Doctrine: how to enable eager loading programmatically?

Doctrine: how to enable eager loading programmatically? - php

Imagine the following situation. You have books:
Book(bookId, authorId, title)
and authors:
Author(authorId, name)
and each book has (for the sake of simplicity) a single author.
By default all associations are configured in lazy mode. So, if I have the scenario, when I first load all books, iterate over the collection and fetch author of each book, I'll perform lots of queries to the database.
$books = $this->getDoctrine()
->getRepository('AppBundle:Book')
->findAll();
foreach($books as $b) {
echo $b->getAuthor()->getName();
}
Can I programmatically ask Doctrine to load authors eagerly for this specific query (not globally via configuration)?
Related: In Doctrine 2 can the Fetch Mode (Eager/Lazy etc.) be changed at runtime?
Related: http://doctrine-orm.readthedocs.io/projects/doctrine-orm/en/latest/tutorials/getting-started.html#list-of-bugs

You can simply mark the association between books and authors as EAGER (versus the implicit default of LAZY) and Doctrine will always load that particular association up front.
This can be accomplished by adding:
fetch=EAGER
to the mapping association.
One potential method to do this at runtime would be to create a Mapped Superclass. The superclass would define your relationships and other parts of your associations (not the relationship you're trying to adjust).
Then, to actually use the class at run time, you could create two other concrete implementations: LazyBook and EagerBook. Depending on your scenario at runtime, you would use one or the other of these concrete implementation entities to construct your associations.
Of course, LazyBook would define your Book -> Author association as a LAZY one (either explicitly or implicitly) and EagerBook would define it as EAGER.
This isn't truly dynamic as you've defined, but it allows you to programmatically determine which association to use at any given time while also self-documenting that it could be either.

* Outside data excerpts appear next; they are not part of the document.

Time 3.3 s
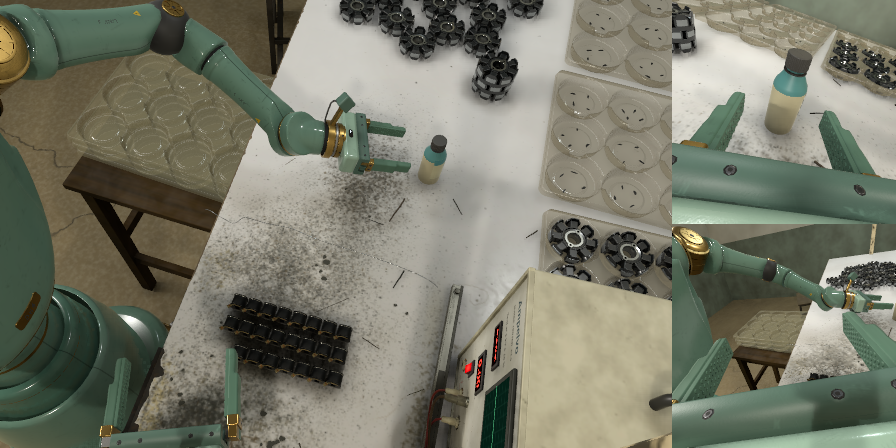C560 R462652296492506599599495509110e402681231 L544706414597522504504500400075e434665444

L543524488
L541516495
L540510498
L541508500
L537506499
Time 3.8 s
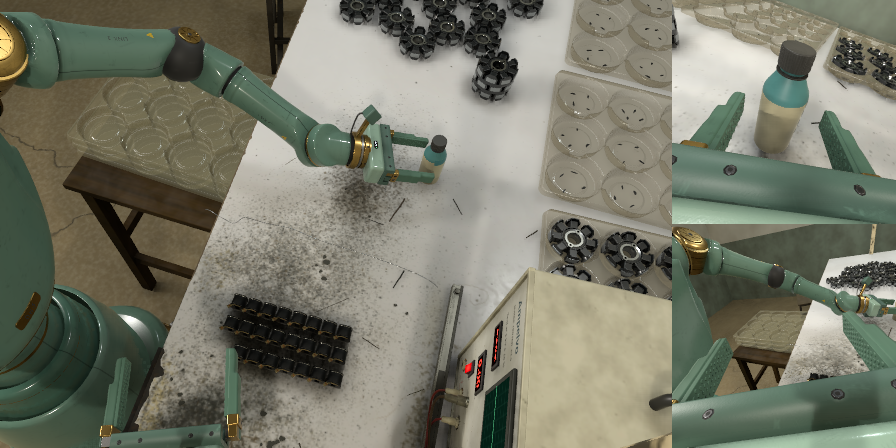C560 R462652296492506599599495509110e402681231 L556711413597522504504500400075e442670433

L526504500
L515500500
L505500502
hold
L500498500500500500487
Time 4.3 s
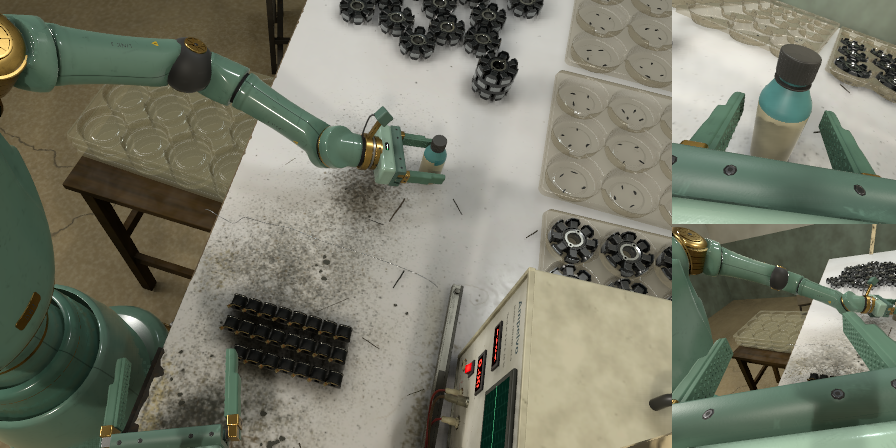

One very important thing to understand here, is that Doctrine uses the Data Mapper pattern and not the Active Record pattern (you can find it in the Yii framework for example):
Doctrine 2 is an object-relational mapper (ORM) for PHP 5.4+ that
provides transparent persistence for PHP objects. It uses the Data
Mapper pattern at the heart, aiming for a complete separation of your
domain/business logic from the persistence in a relational database
management system.
The benefit of Doctrine for the programmer is the ability to focus on
the object-oriented business logic and worry about persistence only as
a secondary problem. This doesn’t mean persistence is downplayed by
Doctrine 2, however it is our belief that there are considerable
benefits for object-oriented programming if persistence and entities
are kept separated.
http://doctrine-orm.readthedocs.io/projects/doctrine-orm/en/latest/tutorials/getting-started.html#what-is-doctrine
That essentially means, that entity classes do not know a single thing about how they are persisted to the database. Even though they can have comment type annotations on them, those are just a form of metadata processed by ORM.
In turn that means you can do the very same thing you did with ActiveRecord, but it's now done at just another place. Let's take a look at the difference:
In ActiveRecord-based ORM (like Yii):
$books = Book::model()->with('author')->findAll();
In DataMapper-based ORM (like Symfony/Doctrine):
$books = $this->getDoctrine()->createQueryBuilder()
->select(['b', 'a'])
->from('AppBundle:Book', 'b')
->join('b.author', a')
->addSelect('a')
->getQuery()
->getResult();
Small comment on the later. The query you are building there is not an SQL query, but rather a DQL query (object-query-language employed by Doctrine).
So join/addSelect in here is much like with at the former query just telling ORM engine that you would like to load author at the same query. Particular relation metadata (e.g. column names for both underlying tables) is still defined out there at the entities metadata level.
Syntax (select, from, join) resembles the SQL on purpose, but you shouldn't be confused by it. Here, building the query, you operate ORM entities and not the database columns/tables.

Related

How does the Doctrine Repository mechanism of lazy loading entities work?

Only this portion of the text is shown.